A good beginning as we arrived early to test the AV setup, 10am, all working, and well, we’re in Denmark, Lars is playing really loud music by the Fall — time for a beer. We were honored to be joined by Tonny Skovgård Jensen, the Deputy Director of the Det Kongelige Bibliotek, the Royal Library of Denmark, the library that houses all of the country’s music. We came up with a lots of good ideas of how we might work together, plus an offer of their metadata on Danish releases for our Scandinavian Music Week in 2019.

Then lunch, a beer and a quick trip to visit an excellent, orderly, chock-full record store, Route 66. The store offers a fantastic selection of rock LPs and punk 45s at great (meaning expensive, but fair, and cheaper than NYC) prices. Thanks to owners Mette and Martin.

Next were Jutland bound, and the crew packs sandwiches and, uh, beer. Our last visit is to the Center for Dansk Jazzhistorie in Aalborg and a late-night tour by Tore Mortensen.

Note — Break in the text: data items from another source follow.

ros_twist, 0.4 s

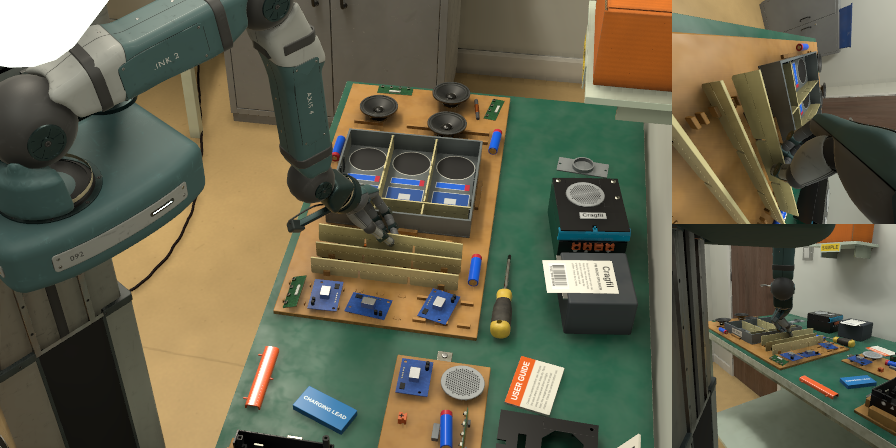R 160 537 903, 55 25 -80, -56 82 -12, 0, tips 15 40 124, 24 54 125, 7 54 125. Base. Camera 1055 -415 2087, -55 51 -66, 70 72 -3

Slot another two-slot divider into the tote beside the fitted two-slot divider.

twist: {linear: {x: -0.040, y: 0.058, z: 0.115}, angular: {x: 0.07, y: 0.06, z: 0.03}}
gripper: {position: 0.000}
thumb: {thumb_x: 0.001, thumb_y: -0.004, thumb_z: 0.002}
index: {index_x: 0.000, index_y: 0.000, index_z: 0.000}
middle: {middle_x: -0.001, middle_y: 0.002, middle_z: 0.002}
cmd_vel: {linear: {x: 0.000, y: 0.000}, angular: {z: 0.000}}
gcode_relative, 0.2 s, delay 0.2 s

To my surprise it is a large serious collection, hard to believe such an important group of American jazz in so distant a location. The Center played Coltrane, offered beer and donated some books to ARC.

We ended the night in a bar. Now we’re in Aalborg, famous for Aquavit. But could we find any? Three bars later. No. So guess what we drank?

Needed it — 11–1/2 hr. plane trip home!